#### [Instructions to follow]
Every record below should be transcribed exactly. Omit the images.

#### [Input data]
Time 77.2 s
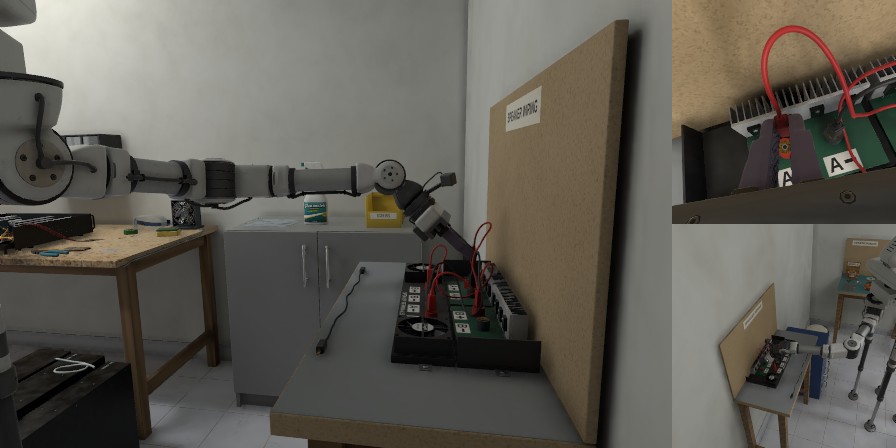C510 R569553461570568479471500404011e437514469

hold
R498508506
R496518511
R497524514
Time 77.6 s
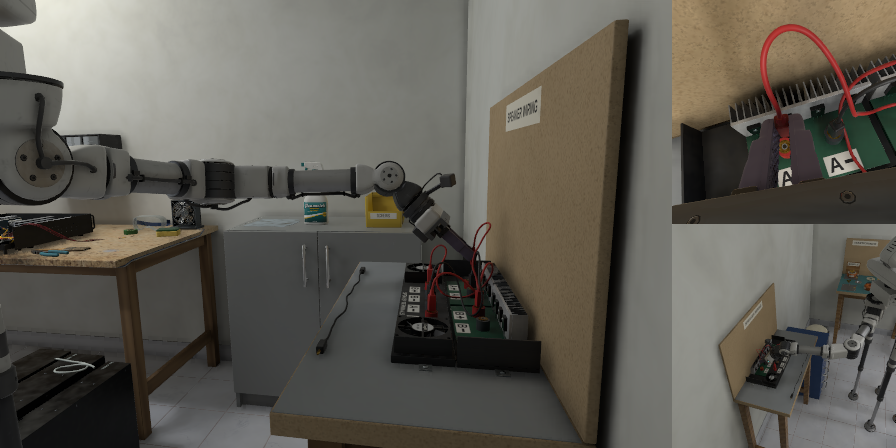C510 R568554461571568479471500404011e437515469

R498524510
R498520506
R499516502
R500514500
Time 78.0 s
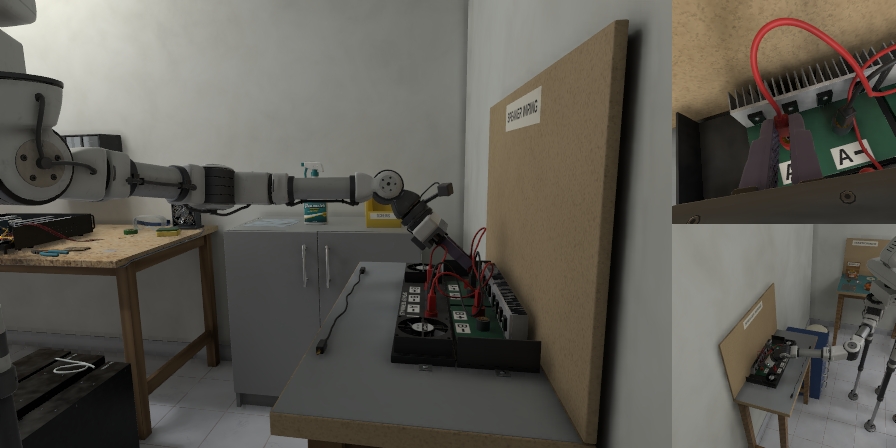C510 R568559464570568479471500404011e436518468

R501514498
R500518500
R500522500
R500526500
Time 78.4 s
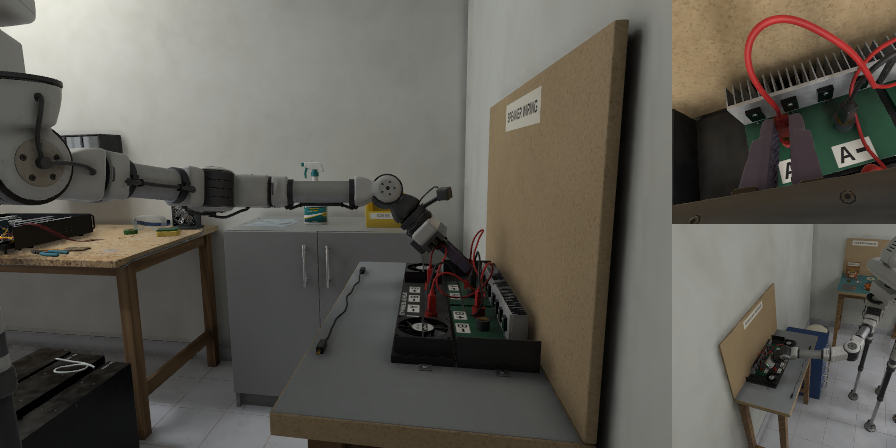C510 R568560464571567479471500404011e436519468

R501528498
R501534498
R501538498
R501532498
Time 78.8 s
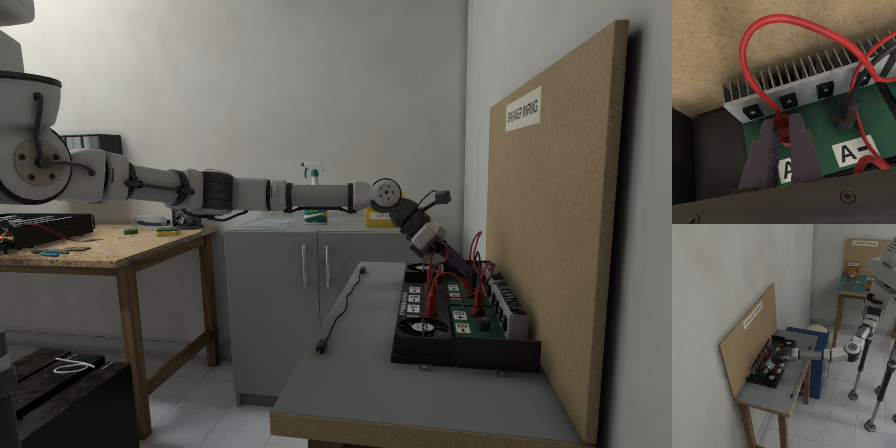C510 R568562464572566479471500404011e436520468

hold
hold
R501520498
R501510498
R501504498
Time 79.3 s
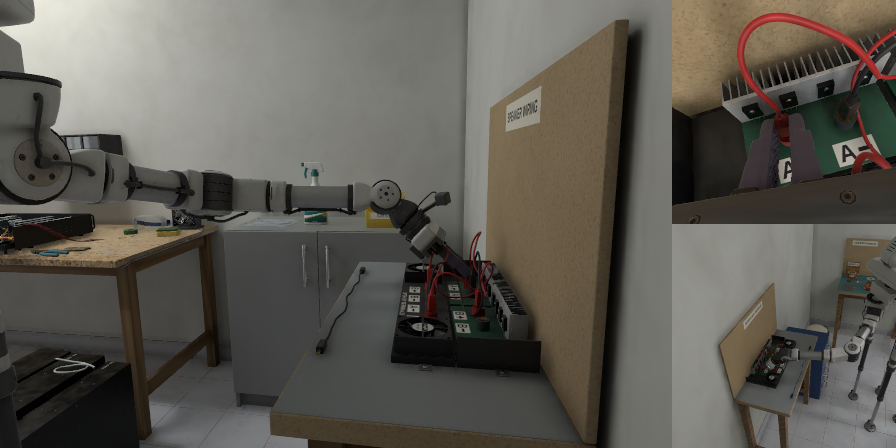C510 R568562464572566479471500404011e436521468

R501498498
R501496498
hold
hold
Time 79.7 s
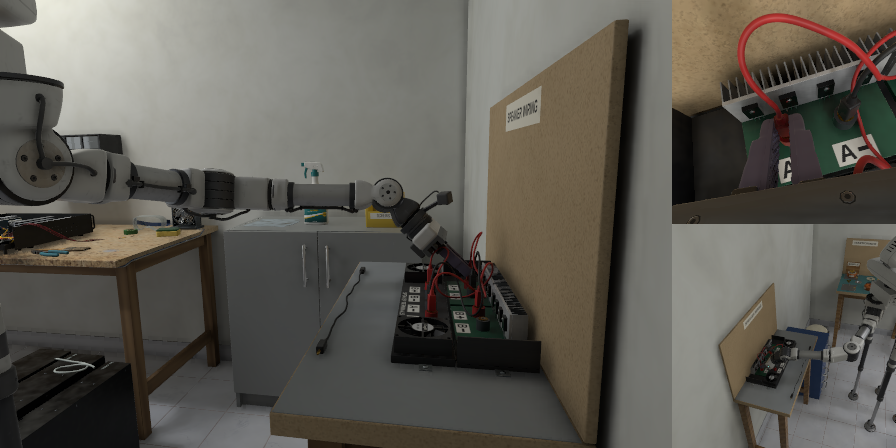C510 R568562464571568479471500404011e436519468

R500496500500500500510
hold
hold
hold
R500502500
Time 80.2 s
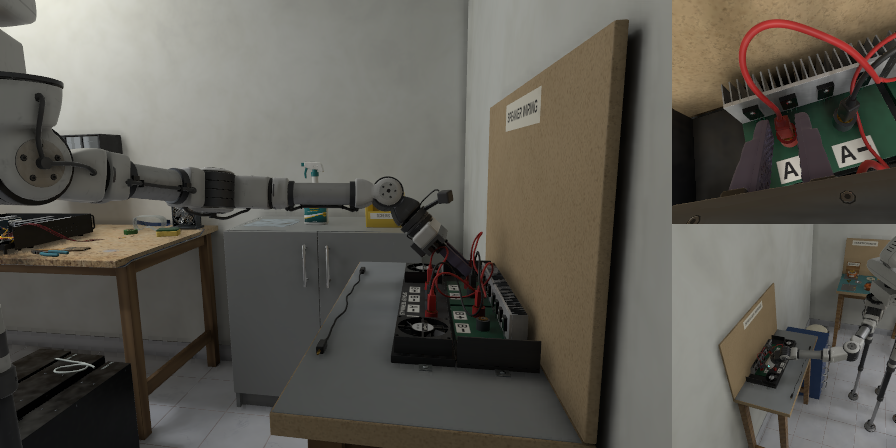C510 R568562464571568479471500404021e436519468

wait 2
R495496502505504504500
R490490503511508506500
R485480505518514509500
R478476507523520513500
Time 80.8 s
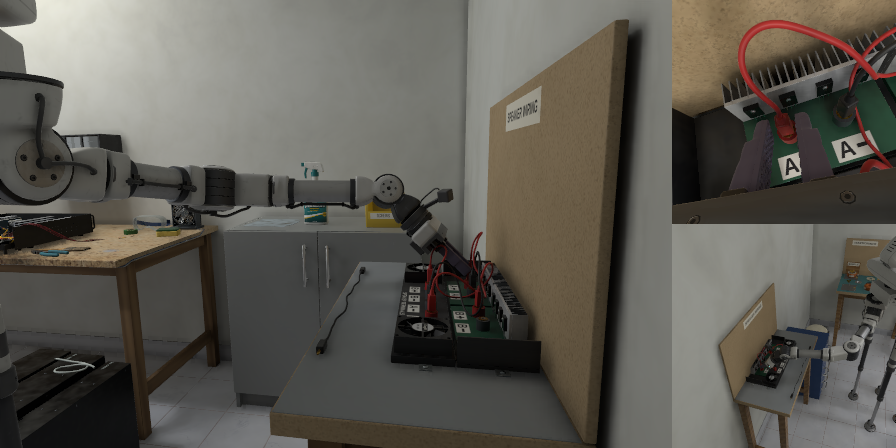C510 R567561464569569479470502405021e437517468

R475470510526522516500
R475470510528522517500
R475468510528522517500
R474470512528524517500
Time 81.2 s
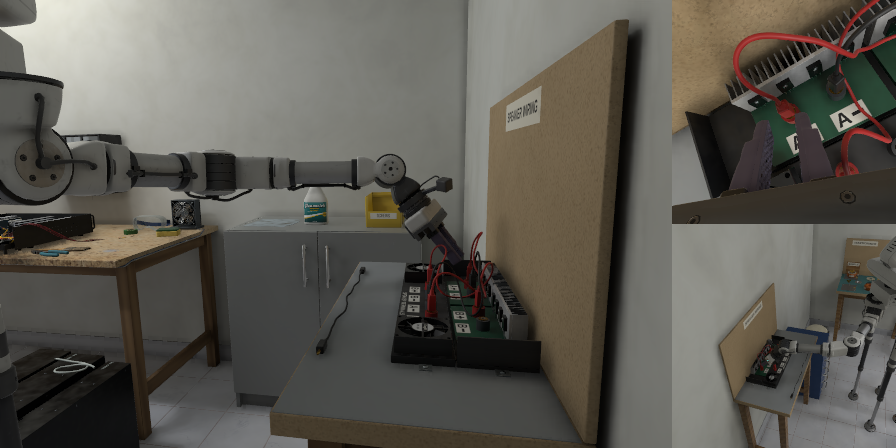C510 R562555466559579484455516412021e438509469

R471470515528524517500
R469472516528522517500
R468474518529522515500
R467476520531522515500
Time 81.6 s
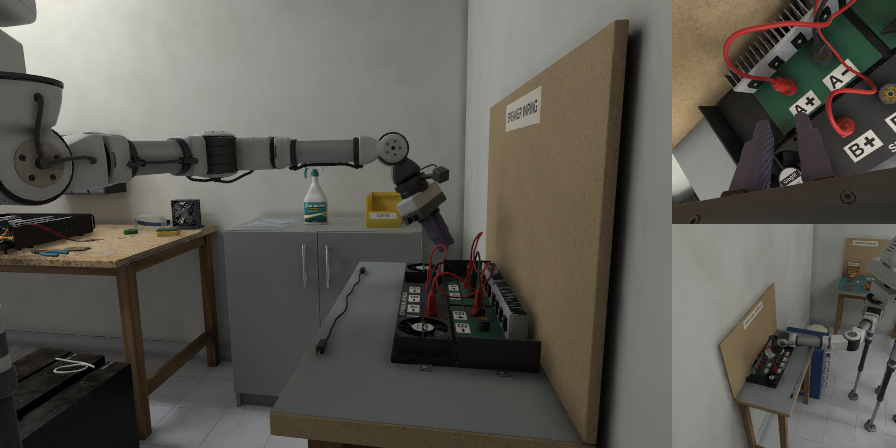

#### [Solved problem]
Time 77.2 s
C510 R569553461570568479471500404011e437514469

hold
R498508506
R496518511
R497524514
Time 77.6 s
C510 R568554461571568479471500404011e437515469

R498524510
R498520506
R499516502
R500514500
Time 78.0 s
C510 R568559464570568479471500404011e436518468

R501514498
R500518500
R500522500
R500526500
Time 78.4 s
C510 R568560464571567479471500404011e436519468

R501528498
R501534498
R501538498
R501532498
Time 78.8 s
C510 R568562464572566479471500404011e436520468

hold
hold
R501520498
R501510498
R501504498
Time 79.3 s
C510 R568562464572566479471500404011e436521468

R501498498
R501496498
hold
hold
Time 79.7 s
C510 R568562464571568479471500404011e436519468

R500496500500500500510
hold
hold
hold
R500502500
Time 80.2 s
C510 R568562464571568479471500404021e436519468

wait 2
R495496502505504504500
R490490503511508506500
R485480505518514509500
R478476507523520513500
Time 80.8 s
C510 R567561464569569479470502405021e437517468

R475470510526522516500
R475470510528522517500
R475468510528522517500
R474470512528524517500
Time 81.2 s
C510 R562555466559579484455516412021e438509469

R471470515528524517500
R469472516528522517500
R468474518529522515500
R467476520531522515500
Time 81.6 s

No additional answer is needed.